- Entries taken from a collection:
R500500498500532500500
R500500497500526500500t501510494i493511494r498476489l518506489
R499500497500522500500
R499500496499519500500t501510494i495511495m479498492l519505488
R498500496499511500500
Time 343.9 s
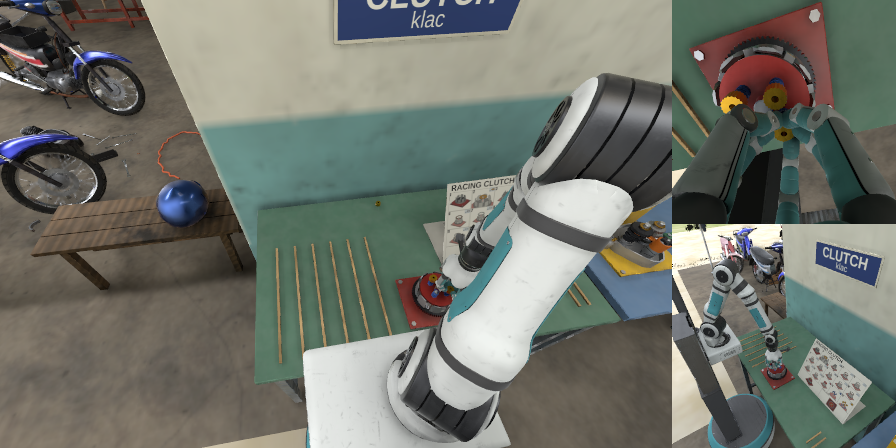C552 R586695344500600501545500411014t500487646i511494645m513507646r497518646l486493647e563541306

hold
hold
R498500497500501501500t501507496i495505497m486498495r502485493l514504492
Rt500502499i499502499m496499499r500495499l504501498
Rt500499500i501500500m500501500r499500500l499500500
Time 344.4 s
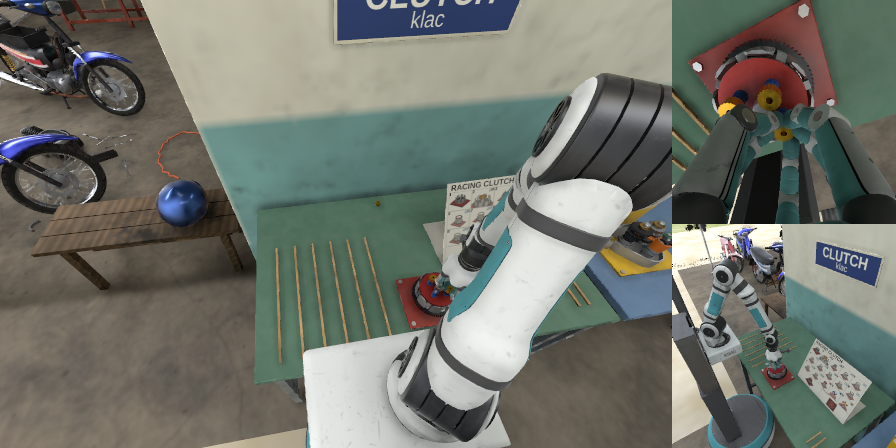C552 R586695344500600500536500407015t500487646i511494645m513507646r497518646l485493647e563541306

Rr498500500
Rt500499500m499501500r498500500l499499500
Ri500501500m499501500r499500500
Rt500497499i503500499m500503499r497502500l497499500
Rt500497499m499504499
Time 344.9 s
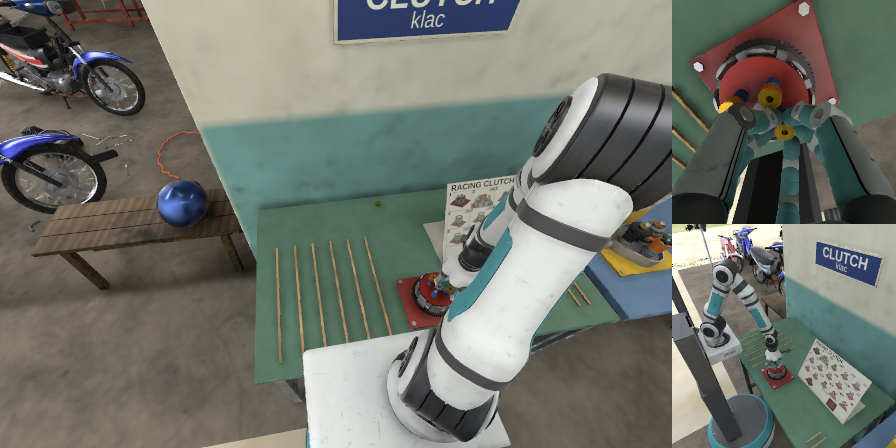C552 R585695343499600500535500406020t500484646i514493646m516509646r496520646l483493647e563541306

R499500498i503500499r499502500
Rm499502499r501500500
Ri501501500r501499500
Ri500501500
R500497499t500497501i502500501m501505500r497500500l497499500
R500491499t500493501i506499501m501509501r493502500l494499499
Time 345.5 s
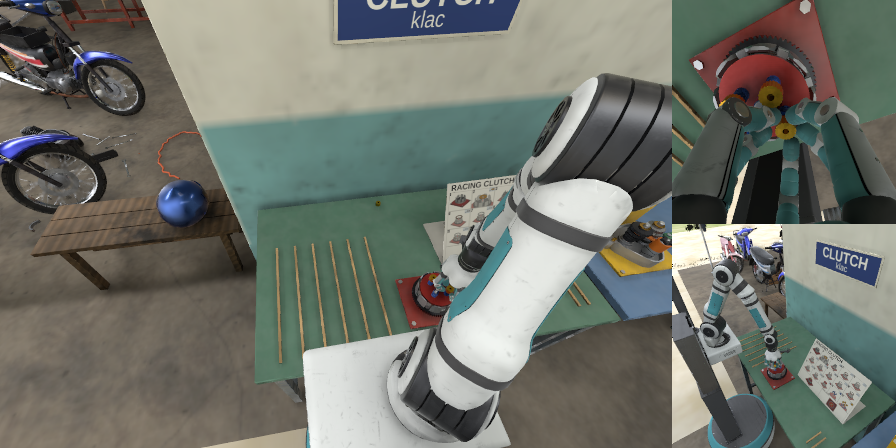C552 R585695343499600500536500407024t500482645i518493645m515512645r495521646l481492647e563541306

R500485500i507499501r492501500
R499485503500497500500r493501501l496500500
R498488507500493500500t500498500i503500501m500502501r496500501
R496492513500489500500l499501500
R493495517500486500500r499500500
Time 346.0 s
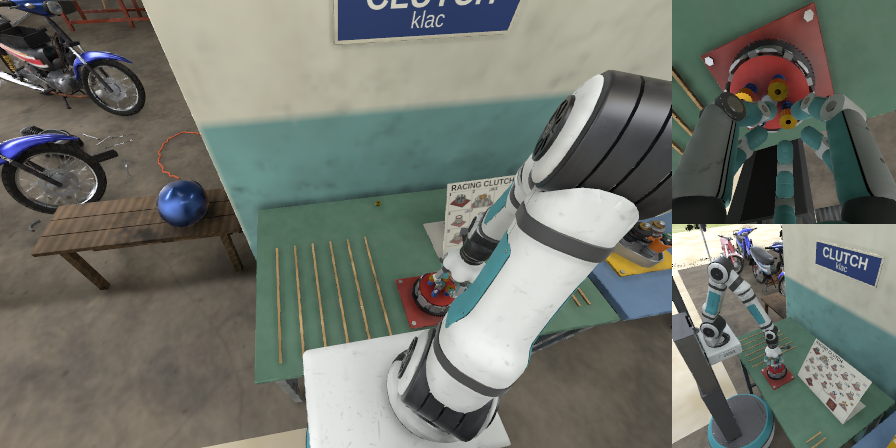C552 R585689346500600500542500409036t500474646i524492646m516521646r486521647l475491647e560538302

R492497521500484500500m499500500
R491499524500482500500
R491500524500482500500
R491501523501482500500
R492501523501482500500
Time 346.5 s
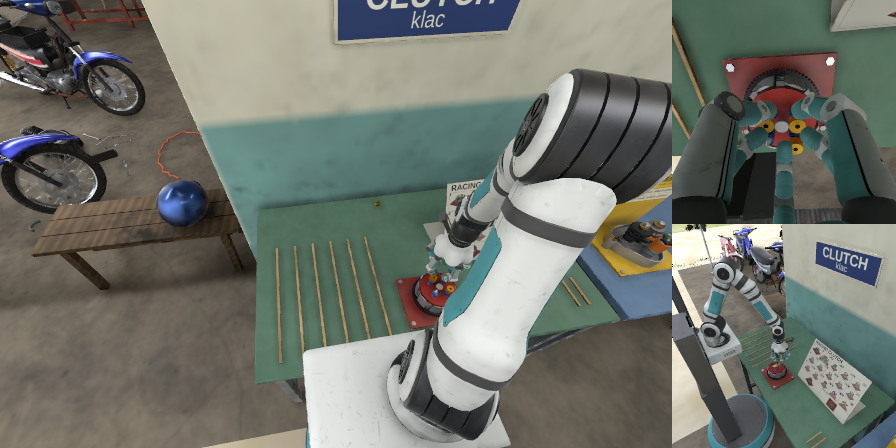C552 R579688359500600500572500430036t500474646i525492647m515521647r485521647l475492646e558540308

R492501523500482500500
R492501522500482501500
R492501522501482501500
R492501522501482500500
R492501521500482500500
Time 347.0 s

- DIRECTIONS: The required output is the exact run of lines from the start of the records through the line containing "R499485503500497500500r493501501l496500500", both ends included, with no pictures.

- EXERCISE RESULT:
R500500498500532500500
R500500497500526500500t501510494i493511494r498476489l518506489
R499500497500522500500
R499500496499519500500t501510494i495511495m479498492l519505488
R498500496499511500500
Time 343.9 s
C552 R586695344500600501545500411014t500487646i511494645m513507646r497518646l486493647e563541306

hold
hold
R498500497500501501500t501507496i495505497m486498495r502485493l514504492
Rt500502499i499502499m496499499r500495499l504501498
Rt500499500i501500500m500501500r499500500l499500500
Time 344.4 s
C552 R586695344500600500536500407015t500487646i511494645m513507646r497518646l485493647e563541306

Rr498500500
Rt500499500m499501500r498500500l499499500
Ri500501500m499501500r499500500
Rt500497499i503500499m500503499r497502500l497499500
Rt500497499m499504499
Time 344.9 s
C552 R585695343499600500535500406020t500484646i514493646m516509646r496520646l483493647e563541306

R499500498i503500499r499502500
Rm499502499r501500500
Ri501501500r501499500
Ri500501500
R500497499t500497501i502500501m501505500r497500500l497499500
R500491499t500493501i506499501m501509501r493502500l494499499
Time 345.5 s
C552 R585695343499600500536500407024t500482645i518493645m515512645r495521646l481492647e563541306

R500485500i507499501r492501500
R499485503500497500500r493501501l496500500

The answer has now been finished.